Dean was quiet for a second, pinching the bridge of his nose with two fingers. He looked defeated, and Anna was a little worried she’d once again managed to make things worse instead of better. “I know,” Dean told her softly, though. “I know, Rugrat. I just need some time. So do you.”
“No, I don’t,” Anna tried and tasted bitterness on her tongue. “I need you not to use this as an excuse to leave. You always wanna stay and fight until you’re the one who needs help. I need you, Dean.”
His head popped up at that, and there was something raw in his eyes. Something that couldn’t have appeared there when the green was gone. Something so undeniably human that it stole Anna’s self control. Her chin wobbled as she stared at Dean’s eyes.
“I need you,” she said one more time, because it seemed truer than ever when her brother looked like himself for the first time in over a month. She’d missed him. Missed having a tether. “I know I act…”
“No, I know,” Dean affirmed, the rawness in his eyes leveling out. He moved around Sam cautiously and, though he hesitated for another second first, he then grabbed Anna by the arm and gently pulled her away from their brother. He didn’t let go but didn’t seem to know what to say.
But looking at her brother, seeing his shields coming down in exactly the way she needed them to… Anna found herself feeling small. Small and childish in all the ways she hadn’t been for the last few weeks.

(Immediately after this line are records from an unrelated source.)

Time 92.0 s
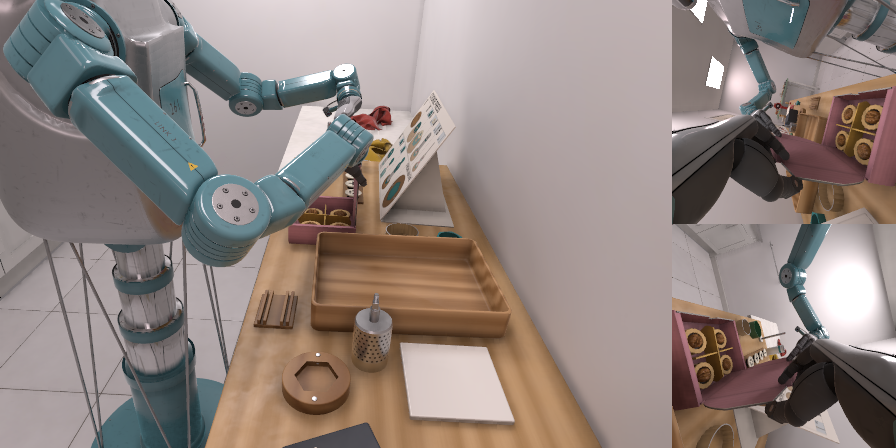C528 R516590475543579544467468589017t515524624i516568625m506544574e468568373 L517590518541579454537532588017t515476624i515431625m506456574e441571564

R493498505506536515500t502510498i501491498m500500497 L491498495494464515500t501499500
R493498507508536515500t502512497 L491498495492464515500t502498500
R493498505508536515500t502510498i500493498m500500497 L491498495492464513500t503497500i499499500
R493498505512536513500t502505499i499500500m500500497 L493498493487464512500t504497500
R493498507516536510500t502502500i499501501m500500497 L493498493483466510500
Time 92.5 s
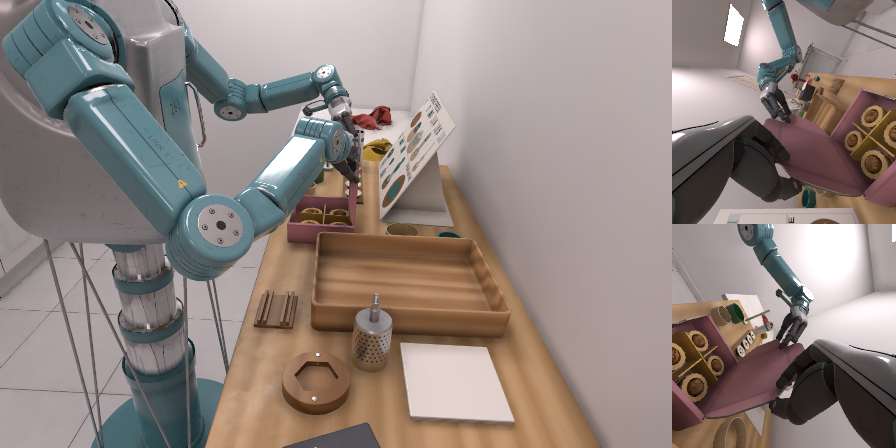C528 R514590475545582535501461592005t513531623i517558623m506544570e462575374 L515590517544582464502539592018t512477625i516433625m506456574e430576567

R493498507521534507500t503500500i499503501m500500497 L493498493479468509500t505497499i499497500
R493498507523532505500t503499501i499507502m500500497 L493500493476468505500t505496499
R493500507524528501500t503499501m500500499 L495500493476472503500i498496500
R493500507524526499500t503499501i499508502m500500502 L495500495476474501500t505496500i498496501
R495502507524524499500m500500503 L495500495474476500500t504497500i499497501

She’d tried too hard to be Sam’s equal. At a time when his defenses were low. He’d needed Dean, and she’d tried her best to be that. But she wasn’t. And neither was Sam. Maybe they had wounded each other in their messy attempts to be okay.
“I’m so scared,” Anna admitted, letting it all show clear on her face. She felt the burn in her eyes that meant she was about to cry. But she didn’t push it down like she had so much lately. She let her eyes well. “You have to stop leaving. You have to stop-” She choked on the words and looked down at her feet, feeling all her teenage shame come back at once. She wasn’t supposed to fall apart as easily at 16 as she had at nine. But it was hard when she was put in the same positions.

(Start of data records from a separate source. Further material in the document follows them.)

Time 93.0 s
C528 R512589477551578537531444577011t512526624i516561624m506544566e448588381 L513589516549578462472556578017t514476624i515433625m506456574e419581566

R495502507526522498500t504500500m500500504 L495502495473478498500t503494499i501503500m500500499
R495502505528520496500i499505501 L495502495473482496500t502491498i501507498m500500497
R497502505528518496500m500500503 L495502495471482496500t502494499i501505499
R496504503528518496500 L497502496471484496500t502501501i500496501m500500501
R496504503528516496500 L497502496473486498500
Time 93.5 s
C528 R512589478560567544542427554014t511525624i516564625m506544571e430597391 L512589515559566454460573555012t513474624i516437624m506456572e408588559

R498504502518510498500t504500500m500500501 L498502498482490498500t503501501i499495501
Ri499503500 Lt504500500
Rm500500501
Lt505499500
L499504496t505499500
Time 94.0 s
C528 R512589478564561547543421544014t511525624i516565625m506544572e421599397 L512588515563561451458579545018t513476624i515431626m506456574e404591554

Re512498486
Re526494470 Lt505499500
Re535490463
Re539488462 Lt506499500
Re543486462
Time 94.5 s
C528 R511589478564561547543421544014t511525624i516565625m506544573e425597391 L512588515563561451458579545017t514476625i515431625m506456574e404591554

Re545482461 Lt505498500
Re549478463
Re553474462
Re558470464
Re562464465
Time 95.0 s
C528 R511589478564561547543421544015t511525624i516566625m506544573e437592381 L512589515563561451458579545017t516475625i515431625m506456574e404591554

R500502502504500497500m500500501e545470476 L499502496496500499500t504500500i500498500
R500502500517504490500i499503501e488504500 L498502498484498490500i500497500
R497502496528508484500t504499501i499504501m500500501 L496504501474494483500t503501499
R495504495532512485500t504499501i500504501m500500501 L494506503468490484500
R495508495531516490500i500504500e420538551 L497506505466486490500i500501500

“Hey, it’s okay,” Dean promised her cautiously. His hand lifted from her arm, and Anna grieved it completely and devastatingly for a few seconds before she felt him grab her in a hug. His arms wound tightly around her, and she felt like nothing could possibly rip her away from him.
This was the safety net she’d been missing. A place she’d always been able to come back to until suddenly it had been taken away. And then again. And again.

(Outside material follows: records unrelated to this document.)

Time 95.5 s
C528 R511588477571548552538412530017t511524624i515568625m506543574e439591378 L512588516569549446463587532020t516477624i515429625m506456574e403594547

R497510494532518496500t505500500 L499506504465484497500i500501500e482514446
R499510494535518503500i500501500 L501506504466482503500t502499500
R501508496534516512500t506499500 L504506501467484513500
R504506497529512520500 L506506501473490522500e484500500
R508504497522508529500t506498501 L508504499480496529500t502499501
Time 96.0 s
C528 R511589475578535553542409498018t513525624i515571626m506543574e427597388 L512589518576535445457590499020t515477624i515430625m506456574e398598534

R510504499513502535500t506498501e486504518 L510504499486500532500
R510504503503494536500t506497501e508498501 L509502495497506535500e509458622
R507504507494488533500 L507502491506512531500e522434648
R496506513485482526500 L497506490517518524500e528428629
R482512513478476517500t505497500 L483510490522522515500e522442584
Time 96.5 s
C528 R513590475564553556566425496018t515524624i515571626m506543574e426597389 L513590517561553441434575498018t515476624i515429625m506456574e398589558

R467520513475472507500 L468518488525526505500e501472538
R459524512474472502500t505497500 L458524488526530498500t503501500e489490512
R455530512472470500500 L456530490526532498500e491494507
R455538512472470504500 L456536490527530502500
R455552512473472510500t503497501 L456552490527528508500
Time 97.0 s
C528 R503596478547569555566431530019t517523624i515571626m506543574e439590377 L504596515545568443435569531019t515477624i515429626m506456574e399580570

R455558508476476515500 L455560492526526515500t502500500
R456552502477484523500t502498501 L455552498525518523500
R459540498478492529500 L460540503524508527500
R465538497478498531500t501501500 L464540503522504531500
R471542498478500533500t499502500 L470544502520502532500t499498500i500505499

Dean moved one hand to the back of her head, and Anna melted. She hugged him tightly around the waist, gripping her own wrists with the opposite hand behind his back, ensuring that Dean couldn’t change his mind and leave her behind again.
“I gotcha, Sweetheart,” he said softly, though, and she melted even further. That voice was a promise in itself. He’d used it when she was a little girl. When she begged him not to leave her with just their father. Or when she cried because John had gone away again and she was afraid Dean would leave her too. “I’m right here,” he said. And it was the same. “I’m not going anywhere.”